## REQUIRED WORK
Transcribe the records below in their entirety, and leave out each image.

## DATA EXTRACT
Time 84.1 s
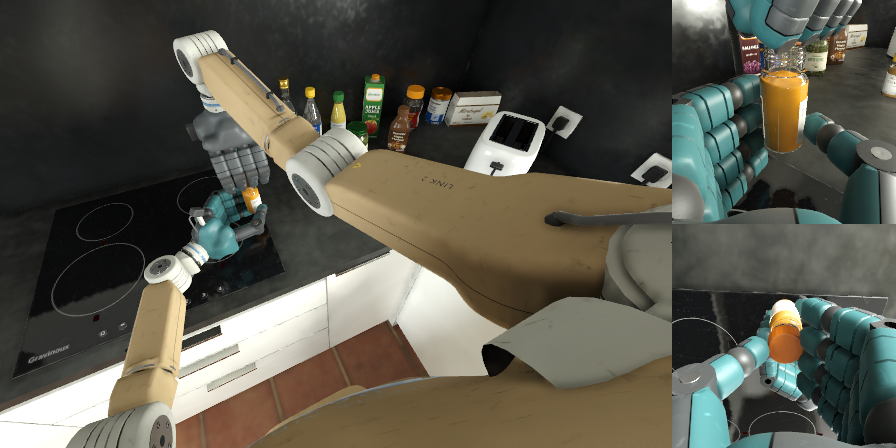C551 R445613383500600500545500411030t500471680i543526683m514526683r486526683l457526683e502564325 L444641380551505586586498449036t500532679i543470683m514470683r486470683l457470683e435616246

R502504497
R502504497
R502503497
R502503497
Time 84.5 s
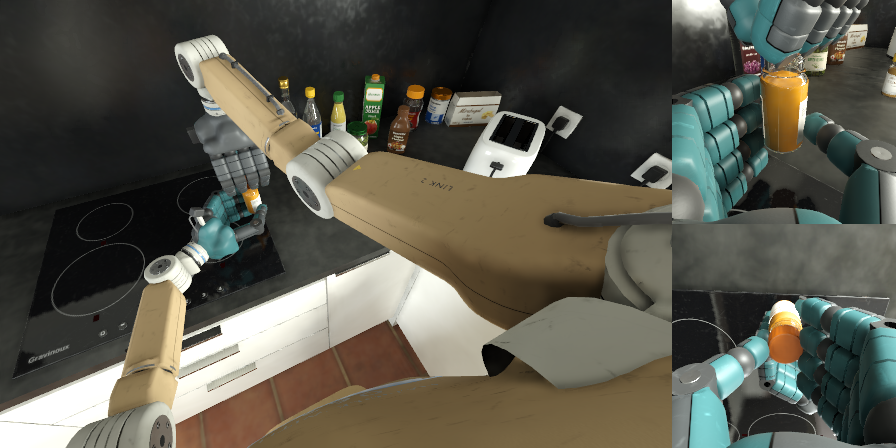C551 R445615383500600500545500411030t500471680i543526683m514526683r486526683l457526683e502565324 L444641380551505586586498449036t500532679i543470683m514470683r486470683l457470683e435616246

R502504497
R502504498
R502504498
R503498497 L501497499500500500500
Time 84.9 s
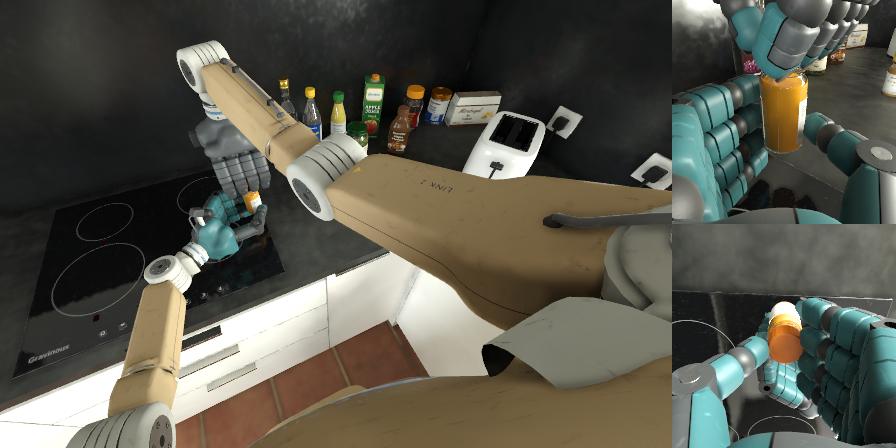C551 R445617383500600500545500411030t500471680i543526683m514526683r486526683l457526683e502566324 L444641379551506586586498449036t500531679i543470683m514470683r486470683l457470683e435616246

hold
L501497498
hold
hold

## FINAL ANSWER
Time 84.1 s
C551 R445613383500600500545500411030t500471680i543526683m514526683r486526683l457526683e502564325 L444641380551505586586498449036t500532679i543470683m514470683r486470683l457470683e435616246

R502504497
R502504497
R502503497
R502503497
Time 84.5 s
C551 R445615383500600500545500411030t500471680i543526683m514526683r486526683l457526683e502565324 L444641380551505586586498449036t500532679i543470683m514470683r486470683l457470683e435616246

R502504497
R502504498
R502504498
R503498497 L501497499500500500500
Time 84.9 s
C551 R445617383500600500545500411030t500471680i543526683m514526683r486526683l457526683e502566324 L444641379551506586586498449036t500531679i543470683m514470683r486470683l457470683e435616246

hold
L501497498
hold
hold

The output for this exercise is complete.